A) Sherbo, Arthur.  ‘Cumberland, Richard (1732–1811)’, Oxford Dictionary of National Biography, Oxford University Press, Sept 2004. Oxford Dictionary of National Biography. 26 May 2008. http://www.oxforddnb.com/view/article/6888

"Cumberland's entry upon the stage began with the somewhat successful musical drama The Summer's Tale, produced at Covent Garden on 6 December 1765."

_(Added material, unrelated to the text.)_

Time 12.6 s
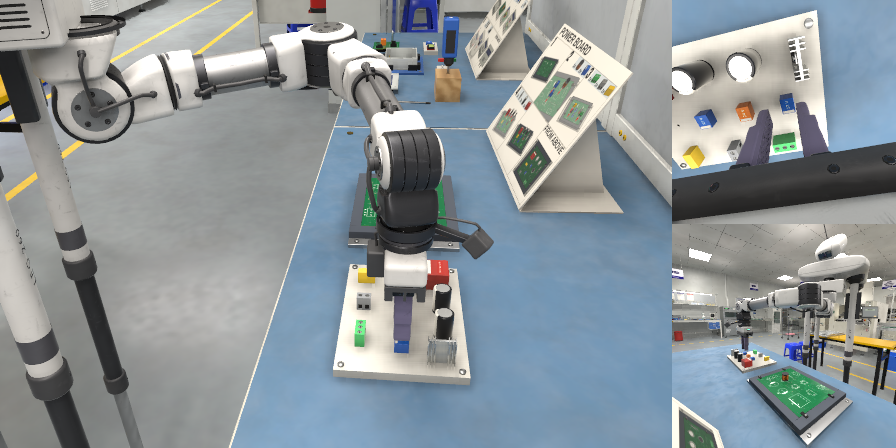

B) Joseph J. Keenan Jr., ‘Richard Cumberland: February 19, 1732-May 7, 1811’. Dictionary of Literary Biography, Volume 89: Restoration and Eighteenth-Century Dramatists, Third Series. Edited by Paula R. Backscheider, University of Rochester. The Gale Group, 1989. LiteratureResourceCenter. 26 May 2008. http://galenet.galegroup.com/servlet/LitRC?vrsn=3&OP=contains&locID=utoronto_main&srchtp=athr&ca=1&c=1&ste=6&tab=1&tbst=arp&ai=U13602361&n=10&docNum=H1200002662&ST=cumberland+richard&bConts=10927

"Despite its being elaborately overplotted, The Summer's Tale shows Cumberland's comic ability to blend the moral and the laughable. The complex love plot is replete with sententious statements to the effect that true love and virtue are the only basis for marriage. To this moral seriousness Cumberland added his first sympathetic portrait of a character usually the subject of national or ethnic prejudice: his first noble Irishman, Paddy. Paddy, who had resigned his faith to bear arms for England, robs lawyer Shifter of money Shifter had bilked out of the honest Bellafont. Bellafont pronounces Paddy's blessing in sweeping terms of the Irish character: "To trace actions apparently good from dishonourable motives is no uncommon thing; but it is the peculiarity of his nation to commit the wildest extravagancies upon principles of the most exalted magnanimity." The pointing of morals in stilted language, the championing of the downtrodden, and the worldly rewarding of the noble hearted are the hallmarks of Cumberland's sentimentality, but there is much of The Summer's Tale that is very funny: good satire of lawyers in the person of the disreputable Shifter and some rather bitter satire of the government's mistreatment of soldiers during peacetime, but the greatest fun lies in the character of Sir Anthony, who sees all events in light of the good reading they will make in his diary. This blend of the serious and the humorous is what Cumberland found in Greek new comedy, and it is what he brought to the late eighteenth-century stage."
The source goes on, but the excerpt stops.